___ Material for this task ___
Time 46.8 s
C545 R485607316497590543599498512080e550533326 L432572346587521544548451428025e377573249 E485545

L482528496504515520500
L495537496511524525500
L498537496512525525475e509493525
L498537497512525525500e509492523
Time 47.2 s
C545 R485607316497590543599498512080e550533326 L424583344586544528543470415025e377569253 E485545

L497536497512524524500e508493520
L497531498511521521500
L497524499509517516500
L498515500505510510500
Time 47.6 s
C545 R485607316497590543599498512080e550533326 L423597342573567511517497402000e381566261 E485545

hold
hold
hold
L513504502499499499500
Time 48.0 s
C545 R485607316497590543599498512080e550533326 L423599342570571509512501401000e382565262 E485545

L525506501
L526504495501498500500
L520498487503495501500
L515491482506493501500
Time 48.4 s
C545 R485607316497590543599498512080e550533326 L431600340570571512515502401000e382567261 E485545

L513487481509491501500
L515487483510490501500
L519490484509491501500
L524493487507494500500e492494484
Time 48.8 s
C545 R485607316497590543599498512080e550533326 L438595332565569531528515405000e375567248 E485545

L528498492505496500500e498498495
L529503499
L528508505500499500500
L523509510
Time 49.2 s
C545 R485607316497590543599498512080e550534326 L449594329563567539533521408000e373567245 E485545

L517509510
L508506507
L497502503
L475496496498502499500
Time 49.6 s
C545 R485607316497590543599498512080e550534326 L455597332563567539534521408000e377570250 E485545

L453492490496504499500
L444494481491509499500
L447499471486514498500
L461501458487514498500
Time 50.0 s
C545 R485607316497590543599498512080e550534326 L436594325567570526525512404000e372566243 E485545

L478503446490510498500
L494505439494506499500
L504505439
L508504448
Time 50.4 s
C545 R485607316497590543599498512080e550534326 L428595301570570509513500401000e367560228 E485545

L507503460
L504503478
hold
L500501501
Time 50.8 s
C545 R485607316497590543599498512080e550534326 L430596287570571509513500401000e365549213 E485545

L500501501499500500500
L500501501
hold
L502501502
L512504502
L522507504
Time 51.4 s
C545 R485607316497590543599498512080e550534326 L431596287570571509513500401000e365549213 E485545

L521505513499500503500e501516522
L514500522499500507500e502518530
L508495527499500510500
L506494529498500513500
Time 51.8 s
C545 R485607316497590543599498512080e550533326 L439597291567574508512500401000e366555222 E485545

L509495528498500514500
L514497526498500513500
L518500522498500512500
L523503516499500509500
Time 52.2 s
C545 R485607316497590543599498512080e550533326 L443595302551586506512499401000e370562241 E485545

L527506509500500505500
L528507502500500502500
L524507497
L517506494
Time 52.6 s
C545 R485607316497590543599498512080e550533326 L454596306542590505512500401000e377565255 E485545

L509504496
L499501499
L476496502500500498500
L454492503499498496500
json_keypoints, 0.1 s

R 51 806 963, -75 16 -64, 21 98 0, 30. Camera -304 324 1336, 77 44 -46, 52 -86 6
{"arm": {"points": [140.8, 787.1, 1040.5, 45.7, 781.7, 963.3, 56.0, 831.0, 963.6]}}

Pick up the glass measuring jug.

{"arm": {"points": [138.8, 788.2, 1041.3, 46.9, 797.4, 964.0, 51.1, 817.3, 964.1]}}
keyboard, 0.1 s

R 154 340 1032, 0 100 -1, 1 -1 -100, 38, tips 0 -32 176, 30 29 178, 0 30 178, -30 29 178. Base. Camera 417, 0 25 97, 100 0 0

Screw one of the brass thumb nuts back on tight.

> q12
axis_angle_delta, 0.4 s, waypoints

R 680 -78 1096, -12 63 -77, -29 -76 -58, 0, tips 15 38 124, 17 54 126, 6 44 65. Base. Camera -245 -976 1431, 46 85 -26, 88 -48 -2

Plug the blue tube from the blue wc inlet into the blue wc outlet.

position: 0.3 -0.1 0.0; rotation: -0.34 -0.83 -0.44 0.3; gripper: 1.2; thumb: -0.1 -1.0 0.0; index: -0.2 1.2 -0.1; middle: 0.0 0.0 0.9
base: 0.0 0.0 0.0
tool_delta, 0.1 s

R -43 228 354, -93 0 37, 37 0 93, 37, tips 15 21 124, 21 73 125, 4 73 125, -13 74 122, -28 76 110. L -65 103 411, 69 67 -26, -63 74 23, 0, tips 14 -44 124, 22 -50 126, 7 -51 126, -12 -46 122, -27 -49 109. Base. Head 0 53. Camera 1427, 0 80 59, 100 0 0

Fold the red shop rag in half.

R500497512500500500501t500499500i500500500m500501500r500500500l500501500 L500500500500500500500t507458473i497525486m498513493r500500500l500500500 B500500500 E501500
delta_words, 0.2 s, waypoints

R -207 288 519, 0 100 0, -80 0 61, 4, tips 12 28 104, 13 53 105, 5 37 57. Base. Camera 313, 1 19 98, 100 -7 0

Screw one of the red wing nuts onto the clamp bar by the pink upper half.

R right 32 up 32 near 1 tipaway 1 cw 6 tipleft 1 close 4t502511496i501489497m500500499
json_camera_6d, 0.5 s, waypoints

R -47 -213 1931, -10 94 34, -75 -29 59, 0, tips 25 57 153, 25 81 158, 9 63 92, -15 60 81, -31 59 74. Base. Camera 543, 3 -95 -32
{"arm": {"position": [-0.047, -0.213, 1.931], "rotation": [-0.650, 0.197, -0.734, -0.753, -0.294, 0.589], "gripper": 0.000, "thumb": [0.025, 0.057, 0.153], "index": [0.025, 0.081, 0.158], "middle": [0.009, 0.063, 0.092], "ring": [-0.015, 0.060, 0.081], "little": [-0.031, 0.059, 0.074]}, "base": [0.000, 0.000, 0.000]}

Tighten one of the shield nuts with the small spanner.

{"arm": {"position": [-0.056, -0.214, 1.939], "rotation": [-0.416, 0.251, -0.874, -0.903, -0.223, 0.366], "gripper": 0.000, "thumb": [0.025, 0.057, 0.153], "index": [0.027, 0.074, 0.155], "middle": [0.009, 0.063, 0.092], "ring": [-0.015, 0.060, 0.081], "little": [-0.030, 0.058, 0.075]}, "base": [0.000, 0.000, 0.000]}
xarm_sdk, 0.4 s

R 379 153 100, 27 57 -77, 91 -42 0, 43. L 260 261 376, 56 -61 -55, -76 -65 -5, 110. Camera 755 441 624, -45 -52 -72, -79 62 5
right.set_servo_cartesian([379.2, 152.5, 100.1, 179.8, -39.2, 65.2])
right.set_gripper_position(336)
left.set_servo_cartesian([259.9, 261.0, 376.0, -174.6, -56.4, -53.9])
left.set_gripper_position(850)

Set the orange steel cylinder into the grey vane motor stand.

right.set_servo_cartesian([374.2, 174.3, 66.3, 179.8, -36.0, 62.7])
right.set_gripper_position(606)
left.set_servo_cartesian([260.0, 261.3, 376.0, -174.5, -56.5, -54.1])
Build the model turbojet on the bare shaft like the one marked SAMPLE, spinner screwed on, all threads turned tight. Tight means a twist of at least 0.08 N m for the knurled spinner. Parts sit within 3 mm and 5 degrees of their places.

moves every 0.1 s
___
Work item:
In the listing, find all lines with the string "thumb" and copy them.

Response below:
Screw one of the brass thumb nuts back on tight.
position: 0.3 -0.1 0.0; rotation: -0.34 -0.83 -0.44 0.3; gripper: 1.2; thumb: -0.1 -1.0 0.0; index: -0.2 1.2 -0.1; middle: 0.0 0.0 0.9
{"arm": {"position": [-0.047, -0.213, 1.931], "rotation": [-0.650, 0.197, -0.734, -0.753, -0.294, 0.589], "gripper": 0.000, "thumb": [0.025, 0.057, 0.153], "index": [0.025, 0.081, 0.158], "middle": [0.009, 0.063, 0.092], "ring": [-0.015, 0.060, 0.081], "little": [-0.031, 0.059, 0.074]}, "base": [0.000, 0.000, 0.000]}
{"arm": {"position": [-0.056, -0.214, 1.939], "rotation": [-0.416, 0.251, -0.874, -0.903, -0.223, 0.366], "gripper": 0.000, "thumb": [0.025, 0.057, 0.153], "index": [0.027, 0.074, 0.155], "middle": [0.009, 0.063, 0.092], "ring": [-0.015, 0.060, 0.081], "little": [-0.030, 0.058, 0.075]}, "base": [0.000, 0.000, 0.000]}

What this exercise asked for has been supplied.